Web Scraping Table from 'Dune.com' with Python3 and bs4

ghz 11hours ago ⋅ 2 views

I am trying to web scrape table data from Dune.com (https://dune.com/queries/1144723). When I 'inspect' the web page, I am able to clearly see the <table></table> element, but when I run the following code I am returned None results.

import bs4
import requests

data = []

r=requests.get('https://dune.com/queries/1144723/1954237')
soup=bs4.BeautifulSoup(r.text, "html5lib")

table = soup.find('table')

How can I successfully find this table data?

Answer

The issue you're facing is that the table data you're trying to scrape is dynamically loaded via JavaScript after the page is initially rendered. This means that when you make a request with requests, you are getting the raw HTML that does not include the table data, because the JavaScript responsible for rendering that table hasn't been executed yet.

Solution: Use a Headless Browser with Selenium

To handle this, you'll need to use a tool that can execute JavaScript, like Selenium or Playwright. Selenium allows you to load the page, execute JavaScript, and then extract the dynamically rendered content.

Here's how you can use Selenium along with BeautifulSoup to scrape the table data from the Dune.com page:

1. Install Required Libraries:

First, install the necessary libraries:

pip install selenium beautifulsoup4 requests

Additionally, you will need to download a WebDriver (e.g., ChromeDriver for Chrome or geckodriver for Firefox).
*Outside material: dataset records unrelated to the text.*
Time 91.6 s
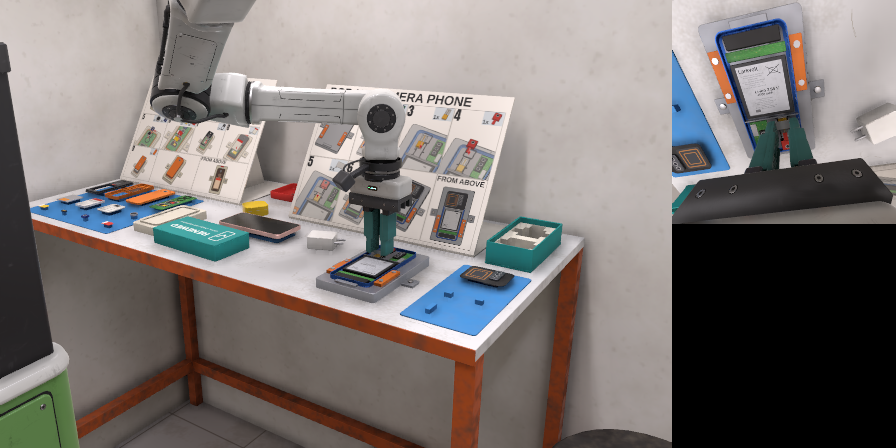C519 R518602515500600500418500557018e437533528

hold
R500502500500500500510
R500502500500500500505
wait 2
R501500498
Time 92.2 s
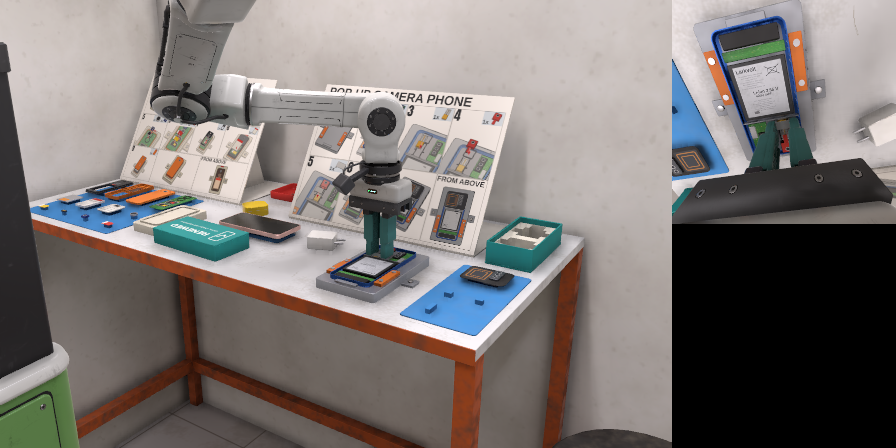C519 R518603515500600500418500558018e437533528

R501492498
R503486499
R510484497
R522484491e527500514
  • Download ChromeDriver: https://sites.google.com/a/chromium.org/chromedriver/
  • Download geckodriver (for Firefox): https://github.com/mozilla/geckodriver/releases

Make sure the WebDriver binary is accessible in your system's PATH, or specify the path to the driver explicitly in your code.

2. Code Example with Selenium and BeautifulSoup:

Here’s how you can modify your code to scrape the table data:

from selenium import webdriver
from selenium.webdriver.chrome.options import Options
from bs4 import BeautifulSoup
import time

# Set up headless browser using Chrome
chrome_options = Options()
chrome_options.add_argument("--headless")  # Run in headless mode (without opening browser window)

# Specify the path to your WebDriver binary if it's not in your PATH
driver = webdriver.Chrome(executable_path='/path/to/chromedriver', options=chrome_options)

# Visit the Dune query page
url = 'https://dune.com/queries/1144723/1954237'
driver.get(url)

# Wait for the JavaScript to load the table (adjust sleep time if needed)
time.sleep(5)  # You may need to adjust this depending on how long the page takes to load

# Get page source after JavaScript has rendered the table
html = driver.page_source

# Use BeautifulSoup to parse the page source
soup = BeautifulSoup(html, 'html.parser')

# Find the table element
table = soup.find('table')

# If table is found, extract the rows and columns
if table:
    rows = table.find_all('tr')
    data = []

    for row in rows:
        cols = row.find_all('td')
        cols = [col.text.strip() for col in cols]  # Get text from each cell and remove leading/trailing spaces
        data.append(cols)

    # Print the data or process it further
    for row in data:
        print(row)
else:
    print("Table not found!")

# Quit the browser session
driver.quit()

Explanation:

  1. Headless Browser with Selenium:

    • We set up a headless browser (which means it runs without opening a GUI window) using Chrome and Selenium.
    • We specify the path to the ChromeDriver (executable_path='/path/to/chromedriver'), or if ChromeDriver is in your PATH, you can omit the executable_path argument.
  2. Loading the Page:

    • driver.get(url) loads the Dune.com page.
    • We use time.sleep(5) to wait for the JavaScript to render the table. You can adjust this delay depending on how fast the table loads.
  3. Scraping with BeautifulSoup:

    • After the page has been loaded and JavaScript has rendered the table, we use driver.page_source to get the HTML source.
    • We then use BeautifulSoup to parse the HTML and extract the data from the table.
  4. Extracting Table Data:

    • We find all the rows in the table with table.find_all('tr') and then extract the text from each cell in each row.
    • Finally, the data is stored in a list data, and we print it row by row.

Notes:

  • You may need to adjust the time.sleep(5) delay if the table takes longer to load.
  • If you're using Firefox, you can replace webdriver.Chrome with webdriver.Firefox and similarly use geckodriver instead of chromedriver.
  • The table might have pagination or infinite scrolling, which could require handling JavaScript events like clicks or scrolling. If that’s the case, you might need to use more advanced Selenium features like WebDriverWait or interact with the page elements before scraping.

By using Selenium, you can ensure that all dynamic content, including JavaScript-rendered tables, is available for scraping.